Fig. 1. Scheme of electron energy levels in sulfur

In the present work an attempt is made to explain certain experimental results obtained in the investigation of photoelectrets (⁷).

Let $d_1$ be the number of electrons passing, under the action of light, per unit volume and per unit time from the normal band into the conduction band, and $d_2$ the number of electrons passing, under the action of light, into the conduction band from filled sticking levels.

\[ d_1 = s_1 E, \tag{1} \]

\[ d_2 = s_2 N E = kN. \tag{2} \]

Here $E$ is the intensity of light (illumination), $N$ is the concentration of sticking levels filled with electrons, and $s_1$ and $s_2$ are coefficients depending on the absorption of light and on the quantum yield. If

if one assumes for sulfur an excitonic character of light absorption and admits that the transition of electrons to the conduction band from the normal band and from local levels occurs as a result of “excitonic impacts of the second kind” \((^8)\), then for \(d_1\) and \(d_2\) one can obtain expressions analogous to those given in \((^8,\,^9)\).

The kinetic equations describing the process of filling trapping levels with electrons and corresponding to the scheme shown in Fig. 1 have the following form:

\[ \frac{dn}{dt}=d_1+kN-\beta n(M-N)-\alpha nP, \tag{3} \]

\[ \frac{dN}{dt}=Q+\beta n(M-N)-kN-\gamma NP, \tag{4} \]

\[ \frac{dP}{dt}=d_1+Q-\alpha nP-\gamma NP, \tag{5} \]

\[ P=N+n, \tag{6} \]

where \(M\) is the concentration of trapping levels, \(N\) is the concentration of electrons at trapping levels, \(n\) is the concentration of electrons in the conduction band, \(P\) is the concentration of holes in the normal band, \(Q\) is the number of electrons passing per unit volume and per unit time, under the action of thermal motion, from the normal band to the trapping levels, and \(\alpha\), \(\beta\), and \(\gamma\) are recombination coefficients, whose meaning is clear from the scheme shown in Fig. 1.

The problem reduces to determining the dependence of \(N\) on time, since the concentration of electrons at the trapping levels should be regarded as proportional to the charge of the photoelectret. In doing so, naturally, the kinetics of electron motion in the conduction band is not taken into account and, consequently, neither is the influence of the field strength on the magnitude of the photoelectret charge.
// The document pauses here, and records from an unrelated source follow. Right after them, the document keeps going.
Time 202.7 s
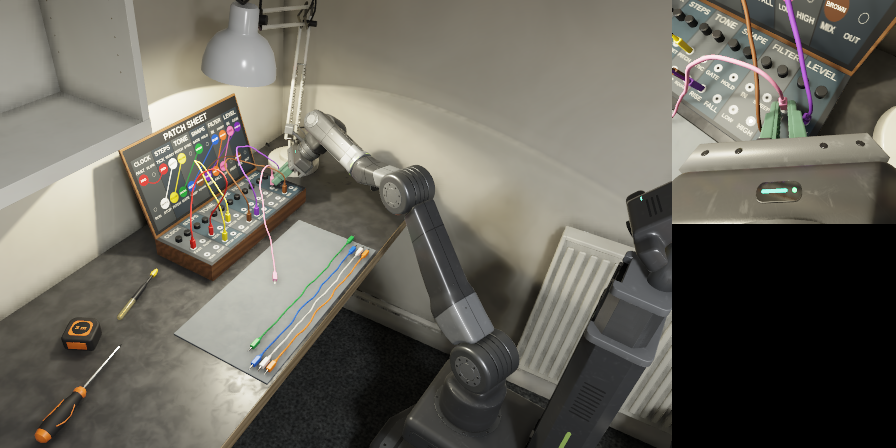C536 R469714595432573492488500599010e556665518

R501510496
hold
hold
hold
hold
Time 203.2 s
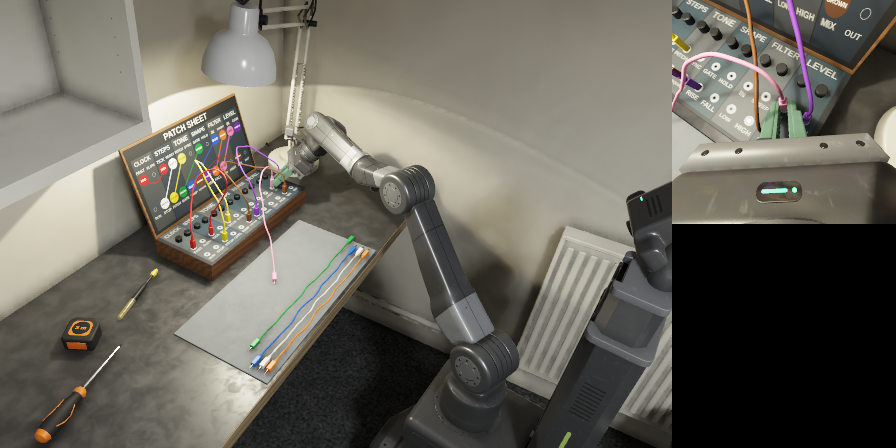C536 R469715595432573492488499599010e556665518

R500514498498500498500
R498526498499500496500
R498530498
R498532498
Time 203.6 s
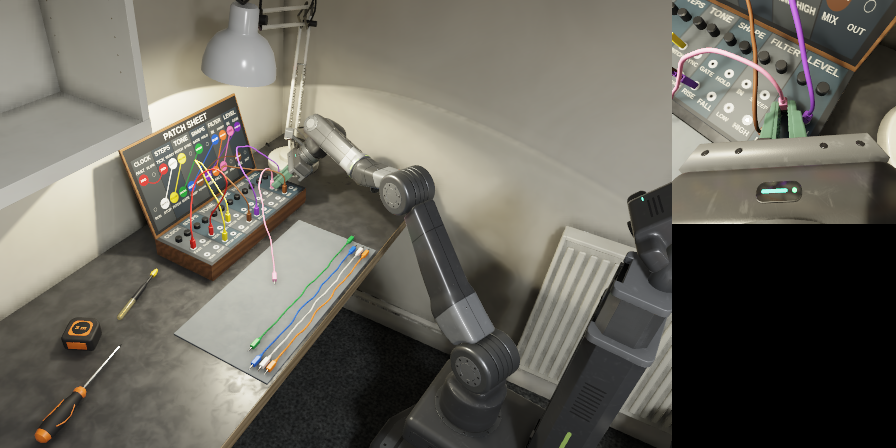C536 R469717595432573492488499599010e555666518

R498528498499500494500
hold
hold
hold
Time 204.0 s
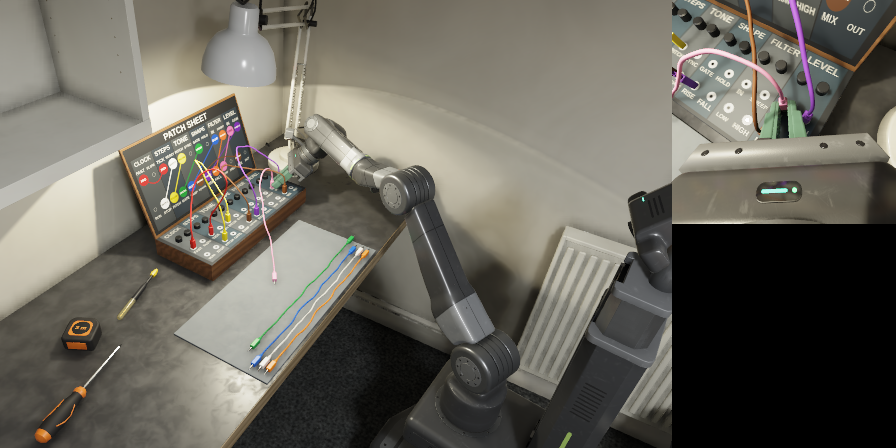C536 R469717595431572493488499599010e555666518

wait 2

Since at room temperature the thermal transition of electrons from the normal band to the levels may be neglected \((^6)\), we put \(Q=0\). Assuming that \(n/M\) and \(N/M\) are small parameters, we restrict ourselves to the linear terms in equations (3) and (4). Bearing in mind, moreover, that \(d_2 \ll d_1\), we obtain, for zero initial conditions, the following solution of the system of equations (3) and (4):

\[ N=N_c(1-e^{-s_2Et}), \tag{7} \]

where the concentration of electrons in the stationary state is equal to:

\[ N_c=s_1/s_2. \tag{8} \]

This solution, as was noted above, was obtained for the case when, in the polarization process, only an insignificant fraction of the free levels is filled with electrons.

The expression (7) obtained for the dependence of the concentration density of electrons at trapping levels on time conveys the saturation effect found in \((^7)\) in the study of the dependence of the photoelectret charge on polarization time and illumination.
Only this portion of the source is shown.